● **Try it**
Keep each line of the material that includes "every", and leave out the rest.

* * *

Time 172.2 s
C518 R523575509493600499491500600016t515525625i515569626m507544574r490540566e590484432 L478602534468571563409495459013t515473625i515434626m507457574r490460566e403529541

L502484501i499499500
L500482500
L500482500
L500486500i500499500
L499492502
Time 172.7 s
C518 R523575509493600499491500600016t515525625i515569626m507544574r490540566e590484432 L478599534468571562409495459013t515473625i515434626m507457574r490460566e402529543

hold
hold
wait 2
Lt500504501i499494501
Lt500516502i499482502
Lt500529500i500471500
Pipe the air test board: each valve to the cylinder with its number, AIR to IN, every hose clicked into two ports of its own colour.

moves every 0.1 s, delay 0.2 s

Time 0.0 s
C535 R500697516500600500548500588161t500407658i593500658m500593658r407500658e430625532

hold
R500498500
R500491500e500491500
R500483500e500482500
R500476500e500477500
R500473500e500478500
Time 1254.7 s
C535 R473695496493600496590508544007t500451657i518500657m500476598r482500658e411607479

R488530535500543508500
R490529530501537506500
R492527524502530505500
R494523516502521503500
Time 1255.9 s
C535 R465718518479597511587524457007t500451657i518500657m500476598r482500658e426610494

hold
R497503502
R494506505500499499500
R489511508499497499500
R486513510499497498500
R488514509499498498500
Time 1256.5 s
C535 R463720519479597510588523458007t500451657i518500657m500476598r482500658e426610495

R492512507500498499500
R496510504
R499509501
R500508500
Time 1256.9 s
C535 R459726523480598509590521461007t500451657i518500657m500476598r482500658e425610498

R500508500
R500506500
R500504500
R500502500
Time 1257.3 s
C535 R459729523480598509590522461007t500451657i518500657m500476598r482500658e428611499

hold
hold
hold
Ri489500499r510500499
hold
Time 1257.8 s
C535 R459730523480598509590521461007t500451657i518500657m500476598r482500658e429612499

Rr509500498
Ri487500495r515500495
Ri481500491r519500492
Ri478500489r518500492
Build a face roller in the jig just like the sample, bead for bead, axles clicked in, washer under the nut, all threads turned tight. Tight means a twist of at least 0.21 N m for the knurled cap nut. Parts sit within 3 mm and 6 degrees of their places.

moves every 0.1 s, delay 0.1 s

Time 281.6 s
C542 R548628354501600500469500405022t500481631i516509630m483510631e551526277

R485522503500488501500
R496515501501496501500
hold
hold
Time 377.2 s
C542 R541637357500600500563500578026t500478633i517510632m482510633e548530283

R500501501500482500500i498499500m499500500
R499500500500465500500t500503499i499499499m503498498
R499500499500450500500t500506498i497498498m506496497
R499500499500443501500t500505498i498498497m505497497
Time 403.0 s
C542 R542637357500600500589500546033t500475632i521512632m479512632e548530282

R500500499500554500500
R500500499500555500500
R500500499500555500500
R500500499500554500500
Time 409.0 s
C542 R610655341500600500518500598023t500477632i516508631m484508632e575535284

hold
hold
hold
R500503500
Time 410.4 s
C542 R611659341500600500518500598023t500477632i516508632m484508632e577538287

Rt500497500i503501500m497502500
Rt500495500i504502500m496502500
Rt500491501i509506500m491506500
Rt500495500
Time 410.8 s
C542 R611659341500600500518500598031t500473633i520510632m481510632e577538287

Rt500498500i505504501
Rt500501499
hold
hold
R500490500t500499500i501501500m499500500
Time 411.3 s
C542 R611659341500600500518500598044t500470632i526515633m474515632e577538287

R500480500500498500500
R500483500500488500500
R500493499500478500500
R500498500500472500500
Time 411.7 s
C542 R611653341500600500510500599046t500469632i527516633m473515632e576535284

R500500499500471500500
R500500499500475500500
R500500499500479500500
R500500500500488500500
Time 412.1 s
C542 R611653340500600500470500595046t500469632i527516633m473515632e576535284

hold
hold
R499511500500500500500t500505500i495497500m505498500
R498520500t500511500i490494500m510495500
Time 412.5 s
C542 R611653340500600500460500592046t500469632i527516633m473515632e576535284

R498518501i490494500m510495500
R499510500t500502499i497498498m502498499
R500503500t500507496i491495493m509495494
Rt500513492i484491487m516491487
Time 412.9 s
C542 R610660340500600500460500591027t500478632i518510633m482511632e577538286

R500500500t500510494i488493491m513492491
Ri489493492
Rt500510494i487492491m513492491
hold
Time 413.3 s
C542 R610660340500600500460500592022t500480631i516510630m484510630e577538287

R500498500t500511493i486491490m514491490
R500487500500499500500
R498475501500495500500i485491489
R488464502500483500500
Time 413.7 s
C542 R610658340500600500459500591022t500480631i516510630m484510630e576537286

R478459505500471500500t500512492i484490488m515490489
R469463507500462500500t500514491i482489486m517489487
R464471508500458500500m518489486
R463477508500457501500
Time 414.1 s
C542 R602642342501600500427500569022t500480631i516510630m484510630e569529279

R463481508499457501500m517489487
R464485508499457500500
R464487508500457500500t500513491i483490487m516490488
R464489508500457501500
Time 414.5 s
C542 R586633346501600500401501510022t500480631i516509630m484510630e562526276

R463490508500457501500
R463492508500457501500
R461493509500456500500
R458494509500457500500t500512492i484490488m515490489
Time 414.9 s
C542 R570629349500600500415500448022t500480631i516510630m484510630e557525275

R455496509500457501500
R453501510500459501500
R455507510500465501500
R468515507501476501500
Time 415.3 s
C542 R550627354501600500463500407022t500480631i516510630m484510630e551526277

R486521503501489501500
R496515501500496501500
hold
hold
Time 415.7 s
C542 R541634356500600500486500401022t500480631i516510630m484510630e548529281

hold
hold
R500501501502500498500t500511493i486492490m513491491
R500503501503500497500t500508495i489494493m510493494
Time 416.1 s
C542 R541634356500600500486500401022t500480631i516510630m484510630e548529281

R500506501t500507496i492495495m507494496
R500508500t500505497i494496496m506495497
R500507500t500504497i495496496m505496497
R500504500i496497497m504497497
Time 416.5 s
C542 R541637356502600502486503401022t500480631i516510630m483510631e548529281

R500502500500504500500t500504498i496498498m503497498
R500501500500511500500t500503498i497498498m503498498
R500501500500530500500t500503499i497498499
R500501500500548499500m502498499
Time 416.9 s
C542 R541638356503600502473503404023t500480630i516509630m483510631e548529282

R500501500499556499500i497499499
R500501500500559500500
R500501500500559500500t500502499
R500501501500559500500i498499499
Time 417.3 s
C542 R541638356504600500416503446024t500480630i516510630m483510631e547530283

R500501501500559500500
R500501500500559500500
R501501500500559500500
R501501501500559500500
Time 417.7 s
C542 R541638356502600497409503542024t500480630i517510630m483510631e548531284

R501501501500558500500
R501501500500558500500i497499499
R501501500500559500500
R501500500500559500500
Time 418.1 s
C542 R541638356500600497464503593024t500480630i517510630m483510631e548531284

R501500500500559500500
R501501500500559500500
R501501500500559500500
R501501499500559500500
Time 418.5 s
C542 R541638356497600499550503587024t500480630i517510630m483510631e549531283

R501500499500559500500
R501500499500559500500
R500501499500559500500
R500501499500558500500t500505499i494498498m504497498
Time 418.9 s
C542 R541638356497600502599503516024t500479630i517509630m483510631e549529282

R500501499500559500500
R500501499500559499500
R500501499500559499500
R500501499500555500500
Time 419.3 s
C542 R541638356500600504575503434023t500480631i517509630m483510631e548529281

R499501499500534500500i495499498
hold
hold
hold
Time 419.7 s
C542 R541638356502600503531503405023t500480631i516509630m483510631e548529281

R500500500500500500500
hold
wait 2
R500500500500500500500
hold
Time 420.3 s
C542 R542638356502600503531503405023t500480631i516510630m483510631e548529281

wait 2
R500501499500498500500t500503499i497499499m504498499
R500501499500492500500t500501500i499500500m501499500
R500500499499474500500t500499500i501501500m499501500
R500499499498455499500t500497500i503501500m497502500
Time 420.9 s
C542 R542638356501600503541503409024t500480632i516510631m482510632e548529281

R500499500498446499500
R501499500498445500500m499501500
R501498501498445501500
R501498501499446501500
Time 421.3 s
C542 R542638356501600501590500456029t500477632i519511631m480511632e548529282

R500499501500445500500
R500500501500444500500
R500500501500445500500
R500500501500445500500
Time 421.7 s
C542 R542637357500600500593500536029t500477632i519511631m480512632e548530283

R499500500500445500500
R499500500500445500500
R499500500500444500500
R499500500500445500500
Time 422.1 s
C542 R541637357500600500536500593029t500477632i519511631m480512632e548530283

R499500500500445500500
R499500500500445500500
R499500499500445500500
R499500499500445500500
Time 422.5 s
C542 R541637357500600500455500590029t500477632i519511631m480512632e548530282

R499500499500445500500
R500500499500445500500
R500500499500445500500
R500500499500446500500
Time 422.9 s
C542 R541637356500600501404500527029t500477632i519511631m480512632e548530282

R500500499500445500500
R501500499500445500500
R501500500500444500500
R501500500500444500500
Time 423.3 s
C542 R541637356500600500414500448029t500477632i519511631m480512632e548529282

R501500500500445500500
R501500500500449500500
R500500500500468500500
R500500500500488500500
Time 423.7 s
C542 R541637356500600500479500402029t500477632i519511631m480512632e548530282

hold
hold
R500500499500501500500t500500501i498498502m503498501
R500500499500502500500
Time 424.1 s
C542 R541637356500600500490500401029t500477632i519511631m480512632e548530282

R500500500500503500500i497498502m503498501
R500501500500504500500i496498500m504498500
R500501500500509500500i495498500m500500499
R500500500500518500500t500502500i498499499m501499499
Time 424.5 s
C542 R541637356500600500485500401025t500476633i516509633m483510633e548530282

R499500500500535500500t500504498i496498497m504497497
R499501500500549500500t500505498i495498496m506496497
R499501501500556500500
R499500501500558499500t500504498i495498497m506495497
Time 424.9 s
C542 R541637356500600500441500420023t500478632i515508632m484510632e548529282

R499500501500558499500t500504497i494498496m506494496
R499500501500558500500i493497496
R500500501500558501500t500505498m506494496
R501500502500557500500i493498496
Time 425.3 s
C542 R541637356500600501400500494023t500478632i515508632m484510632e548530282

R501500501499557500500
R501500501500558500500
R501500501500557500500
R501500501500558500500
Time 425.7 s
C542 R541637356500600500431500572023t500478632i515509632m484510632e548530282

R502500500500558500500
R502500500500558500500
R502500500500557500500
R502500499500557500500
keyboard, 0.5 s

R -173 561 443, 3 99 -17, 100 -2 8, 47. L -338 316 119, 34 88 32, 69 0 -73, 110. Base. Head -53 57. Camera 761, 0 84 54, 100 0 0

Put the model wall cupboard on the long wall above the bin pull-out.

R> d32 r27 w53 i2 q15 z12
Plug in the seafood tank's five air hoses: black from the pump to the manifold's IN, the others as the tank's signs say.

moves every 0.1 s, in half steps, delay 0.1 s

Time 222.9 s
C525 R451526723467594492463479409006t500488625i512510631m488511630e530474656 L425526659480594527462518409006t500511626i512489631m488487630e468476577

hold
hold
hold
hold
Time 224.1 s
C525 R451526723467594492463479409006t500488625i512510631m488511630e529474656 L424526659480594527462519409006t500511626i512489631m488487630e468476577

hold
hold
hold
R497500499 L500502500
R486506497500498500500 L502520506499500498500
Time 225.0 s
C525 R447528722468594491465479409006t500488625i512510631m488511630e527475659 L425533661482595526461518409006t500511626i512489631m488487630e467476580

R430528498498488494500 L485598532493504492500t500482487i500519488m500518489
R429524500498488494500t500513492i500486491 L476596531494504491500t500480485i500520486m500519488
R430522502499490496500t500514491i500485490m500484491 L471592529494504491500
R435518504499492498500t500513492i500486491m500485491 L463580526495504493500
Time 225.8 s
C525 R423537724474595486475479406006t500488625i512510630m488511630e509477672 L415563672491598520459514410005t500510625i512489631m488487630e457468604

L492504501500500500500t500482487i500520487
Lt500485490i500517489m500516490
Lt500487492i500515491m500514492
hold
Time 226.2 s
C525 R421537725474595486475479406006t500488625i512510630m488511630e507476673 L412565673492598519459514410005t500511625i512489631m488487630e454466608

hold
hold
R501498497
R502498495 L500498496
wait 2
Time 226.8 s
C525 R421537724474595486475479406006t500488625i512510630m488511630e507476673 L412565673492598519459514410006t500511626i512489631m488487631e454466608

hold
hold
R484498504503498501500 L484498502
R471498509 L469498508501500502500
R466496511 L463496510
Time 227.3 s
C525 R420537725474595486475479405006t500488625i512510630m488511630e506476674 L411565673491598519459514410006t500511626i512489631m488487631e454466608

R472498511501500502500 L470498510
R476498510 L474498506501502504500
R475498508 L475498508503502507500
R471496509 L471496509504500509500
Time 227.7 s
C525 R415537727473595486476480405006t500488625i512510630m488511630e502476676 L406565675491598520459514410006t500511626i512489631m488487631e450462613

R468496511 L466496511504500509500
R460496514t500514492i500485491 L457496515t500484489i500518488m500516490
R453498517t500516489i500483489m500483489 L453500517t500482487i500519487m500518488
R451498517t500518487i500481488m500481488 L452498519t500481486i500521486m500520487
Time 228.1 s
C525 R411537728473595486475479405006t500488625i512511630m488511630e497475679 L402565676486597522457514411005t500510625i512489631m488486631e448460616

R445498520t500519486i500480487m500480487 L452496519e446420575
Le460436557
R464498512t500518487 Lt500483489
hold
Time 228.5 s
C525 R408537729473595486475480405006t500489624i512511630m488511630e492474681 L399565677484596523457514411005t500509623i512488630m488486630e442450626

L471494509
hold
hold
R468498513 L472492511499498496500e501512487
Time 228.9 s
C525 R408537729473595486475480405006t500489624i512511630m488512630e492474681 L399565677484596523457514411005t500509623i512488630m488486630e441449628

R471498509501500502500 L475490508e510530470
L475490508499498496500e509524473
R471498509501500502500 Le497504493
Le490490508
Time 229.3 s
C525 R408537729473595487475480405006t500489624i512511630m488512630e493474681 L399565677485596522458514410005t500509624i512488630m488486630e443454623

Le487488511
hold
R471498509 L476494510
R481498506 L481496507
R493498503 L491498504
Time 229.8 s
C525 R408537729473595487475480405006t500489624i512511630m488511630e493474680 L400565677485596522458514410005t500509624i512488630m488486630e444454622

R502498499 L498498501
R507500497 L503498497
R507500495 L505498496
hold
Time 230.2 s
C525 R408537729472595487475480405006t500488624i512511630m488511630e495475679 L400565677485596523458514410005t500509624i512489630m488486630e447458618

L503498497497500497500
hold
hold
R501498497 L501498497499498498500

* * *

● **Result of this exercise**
Pipe the air test board: each valve to the cylinder with its number, AIR to IN, every hose clicked into two ports of its own colour.
moves every 0.1 s, delay 0.2 s
moves every 0.1 s, delay 0.1 s
moves every 0.1 s, in half steps, delay 0.1 s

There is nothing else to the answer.